When it comes to sleep, the vampire in general, requires as much sleep as the mere mortal, they are not bound to a coffin, as any dark sanctuary, such as a basement or crypt will do. Vampires need rest in order to rejuvenate. An old vampire folklore says that for a vampire to enter a house for the first time, he must be invited.

It is no small mystery that the bat has associations with vampires, and there is good reason. The vampire bat is small in size and has a particularly frightening appearance. It has an erect stance, large eyes, incredibly sharp teeth, and a lower lip possessing a cleft. The vampire bat is indeed a blood drinker that feeds on ground level and attempts to hypnotize its prey before attacking a vein and lapping up blood with a long tongue, it will drink until it’s sated.
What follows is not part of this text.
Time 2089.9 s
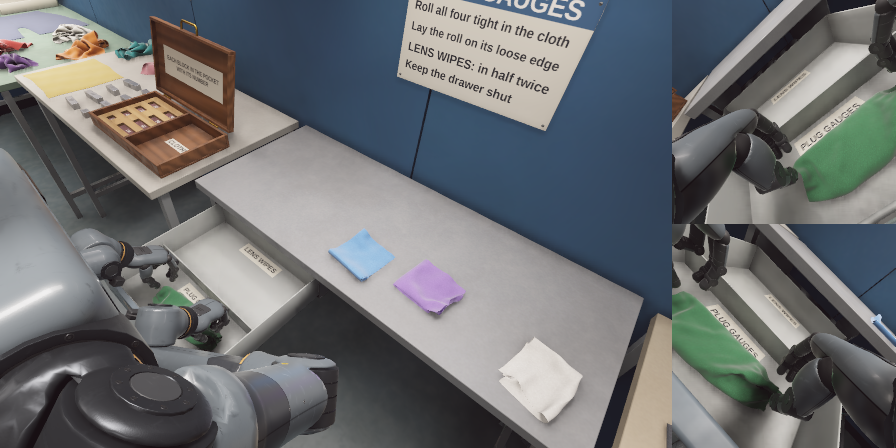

Like vampires, these bats must maintain regular blood intake or face rapid deterioration.

Finding A Real Vampire

Vampires prefer colder regions with less sunlight and more cloud cover.

Vampires tend to have dark rings around the iris of their eyes.

Vampires are drawn to dark venues and night life such as bars, clubs, lounges and raves

Vampires generally have noticeably different color surrounding the pupil.

They have shallow breathing at all times, except when they are upset or excited.

Vampires will match the heart rate of the person who is next to them while they sleep, or during sex.

A vampire can make you feel however they are feeling in the moment, though this is usually done without the vampire knowing its happening.

A vampire will know when you are looking at them, even if you simply glance in their direction.

Their aura will have a heavy, dark vibe to it.

Their bedroom will usually be the coldest and darkest room in the house.

Vampires tend to unintentionally make electronics malfunction in odd ways when they are around them.

Vampires are sensitive to sunlight and other bright lights, resulting in headaches and stress.

If you decide to seek out a vampire now you have the knowledge, it is not difficult. However, be aware before you do this, aligning yourself with a vampire is a very dangerous game, and once you’re on a vampire’s radar there is no turning back. Your life will never be the same, and you will never be the same again, your life will no longer be your own and there will always be a dark shadow following you. You have been warned, proceed with care.